Impact of Modifying Instance Templates and Settings

Fleet Manager provides a single user interface for managing your Dataiku instances and modifying instance settings. While this allows for flexibility, the modifications you make can significantly impact your Dataiku users or even cause unwanted results.

In general, you can modify any instance setting that does not impact the operation of Dataiku. You can make modifications to your Dataiku instances by modifying the instance templates, virtual networks, or the instance settings themselves.

In this article, we’ll discuss the following and how each impacts or is impacted by modifications:

  • Disk Sizes

  • SaaS Model

  • Lifecycle

  • Monitoring Tools

  • Dataiku Releases and Security Patches

Disk Sizes

DSS instances are based on a data disk and an Operating System (OS) disk. The data disk contains everything stateful relevant for DSS to run. This is why Fleet Manager only snapshots the data disk. The data disk is the only thing that matters when provisioning or reprovisioning an instance because the OS disk is always replaced at provisioning time.

Caution

You should avoid storing anything outside the data disk because when you upgrade or reprovision an instance, everything stored outside the data disk is lost.

Data Disk

The data disk contains all the DSS configuration and its data files. Fleet Manager uses Elastic Block Storage (EBS) volumes as the storage layer for the data disk.

It’s possible to set a starting size for the data disk and the maximum size the disk is allowed to reach. The Fleet Manager agent in the DSS instance will automatically grow the disk whenever the space occupied reaches 80% until it reaches the maximum allowed size.

Even though it’s not best practice to store data in local filesystem connections, sometimes it’s convenient for small datasets or lookups.
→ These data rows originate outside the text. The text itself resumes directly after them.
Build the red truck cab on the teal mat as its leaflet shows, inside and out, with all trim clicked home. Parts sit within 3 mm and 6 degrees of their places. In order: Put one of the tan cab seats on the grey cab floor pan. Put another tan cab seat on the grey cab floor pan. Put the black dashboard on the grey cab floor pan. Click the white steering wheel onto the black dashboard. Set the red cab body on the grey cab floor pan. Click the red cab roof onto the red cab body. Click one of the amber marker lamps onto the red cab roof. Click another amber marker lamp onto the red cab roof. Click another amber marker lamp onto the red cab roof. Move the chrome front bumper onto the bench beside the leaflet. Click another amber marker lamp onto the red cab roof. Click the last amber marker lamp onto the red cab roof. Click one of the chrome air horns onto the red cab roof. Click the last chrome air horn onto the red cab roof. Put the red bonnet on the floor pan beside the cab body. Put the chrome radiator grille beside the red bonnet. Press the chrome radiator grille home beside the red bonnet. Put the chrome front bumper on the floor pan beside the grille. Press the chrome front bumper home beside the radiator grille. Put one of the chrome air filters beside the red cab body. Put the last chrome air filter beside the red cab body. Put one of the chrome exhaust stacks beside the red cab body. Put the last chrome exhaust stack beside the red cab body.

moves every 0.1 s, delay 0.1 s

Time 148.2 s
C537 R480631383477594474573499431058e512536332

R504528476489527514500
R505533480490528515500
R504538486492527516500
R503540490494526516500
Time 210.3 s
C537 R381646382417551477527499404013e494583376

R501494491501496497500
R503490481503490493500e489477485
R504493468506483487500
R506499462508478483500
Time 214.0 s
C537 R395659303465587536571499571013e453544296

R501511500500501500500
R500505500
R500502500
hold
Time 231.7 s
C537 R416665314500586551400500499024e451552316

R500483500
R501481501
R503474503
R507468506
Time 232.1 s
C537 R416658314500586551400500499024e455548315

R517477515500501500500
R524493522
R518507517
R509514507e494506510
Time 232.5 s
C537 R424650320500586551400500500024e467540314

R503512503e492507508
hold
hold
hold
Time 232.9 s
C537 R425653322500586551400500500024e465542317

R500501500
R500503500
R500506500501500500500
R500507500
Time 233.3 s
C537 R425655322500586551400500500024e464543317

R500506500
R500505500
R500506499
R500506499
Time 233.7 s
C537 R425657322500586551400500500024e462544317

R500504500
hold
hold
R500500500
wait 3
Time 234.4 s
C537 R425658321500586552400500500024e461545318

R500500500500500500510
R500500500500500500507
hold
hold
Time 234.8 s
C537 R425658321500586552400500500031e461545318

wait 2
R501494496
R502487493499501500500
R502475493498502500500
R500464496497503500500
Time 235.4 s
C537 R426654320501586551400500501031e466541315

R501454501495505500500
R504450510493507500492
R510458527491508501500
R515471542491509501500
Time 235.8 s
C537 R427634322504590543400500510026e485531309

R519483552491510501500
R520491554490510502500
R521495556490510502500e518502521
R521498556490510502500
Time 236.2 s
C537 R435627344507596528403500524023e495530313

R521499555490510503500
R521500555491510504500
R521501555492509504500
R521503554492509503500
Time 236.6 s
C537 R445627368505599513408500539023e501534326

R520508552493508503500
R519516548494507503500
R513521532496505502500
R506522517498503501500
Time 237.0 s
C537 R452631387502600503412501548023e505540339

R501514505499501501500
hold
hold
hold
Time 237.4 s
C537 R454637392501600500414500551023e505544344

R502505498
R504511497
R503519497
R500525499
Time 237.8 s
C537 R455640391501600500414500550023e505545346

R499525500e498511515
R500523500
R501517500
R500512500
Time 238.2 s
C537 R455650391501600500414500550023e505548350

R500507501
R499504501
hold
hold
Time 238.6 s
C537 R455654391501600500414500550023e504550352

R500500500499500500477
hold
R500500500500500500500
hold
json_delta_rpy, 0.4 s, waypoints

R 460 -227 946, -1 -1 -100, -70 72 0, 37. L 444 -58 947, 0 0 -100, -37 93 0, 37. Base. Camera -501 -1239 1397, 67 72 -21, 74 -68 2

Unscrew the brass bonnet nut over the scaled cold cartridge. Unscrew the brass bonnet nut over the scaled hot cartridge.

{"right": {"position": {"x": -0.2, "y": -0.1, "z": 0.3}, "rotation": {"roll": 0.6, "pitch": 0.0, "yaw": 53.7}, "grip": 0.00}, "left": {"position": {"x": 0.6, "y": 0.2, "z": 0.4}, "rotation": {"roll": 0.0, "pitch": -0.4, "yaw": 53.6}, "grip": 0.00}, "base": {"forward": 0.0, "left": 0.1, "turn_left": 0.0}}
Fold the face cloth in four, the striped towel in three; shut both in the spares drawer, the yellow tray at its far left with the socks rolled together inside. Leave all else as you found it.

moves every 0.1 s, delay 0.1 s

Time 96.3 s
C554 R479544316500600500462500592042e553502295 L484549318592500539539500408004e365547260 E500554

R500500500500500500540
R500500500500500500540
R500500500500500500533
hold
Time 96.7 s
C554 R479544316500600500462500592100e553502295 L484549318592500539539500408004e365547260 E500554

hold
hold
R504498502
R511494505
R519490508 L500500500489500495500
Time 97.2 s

Furthermore, DSS will need a reasonably sized data disk to store logs, code environments, and anything else that cannot be offloaded to cloud storage.

OS Disk

The OS disk is where the OS and other binaries are installed. The OS disk can be considered as temporary because it is replaced every time the instance is reprovisioned. However, a good reason to have a reasonably sized OS disk (20GB to 50GB) is because Python and R packages, along with ML models, might use the OS’ default temp folder location to store temporary files. There are ways to alter this behavior, but unfortunately, not all packages/tools abide by the same conventions.

SaaS Model

The deployment model offered by Fleet Manager is most similar to a SaaS model, where Dataiku is used as a service deployed by its management tool using settings and assets that have been configured earlier by Dataiku.

Dataiku Instance Lifecycle

A Dataiku instance is destroyed and reprovisioned many times during its lifecycle. Instances are temporary, and only the data disk is kept when reprovisioning or upgrading.

Monitoring Tools

Since Dataiku instances are temporary, it is a recommended best practice to minimize customizations or installation of monitoring tools. It is okay to install lightweight agents such as those that acknowledge the Dataiku instance in your organization’s network. You can do this by running ansible tasks in the Setup actions in your instance template.

Dataiku Releases and Security Patches

Fleet Manager follows the same release cycle as Dataiku DSS (Dataiku). The image template (such as the AMI or Azure image template) is updated at every Dataiku release. The image template is configured with the best settings for Dataiku and the latest security patches available at the time of creation.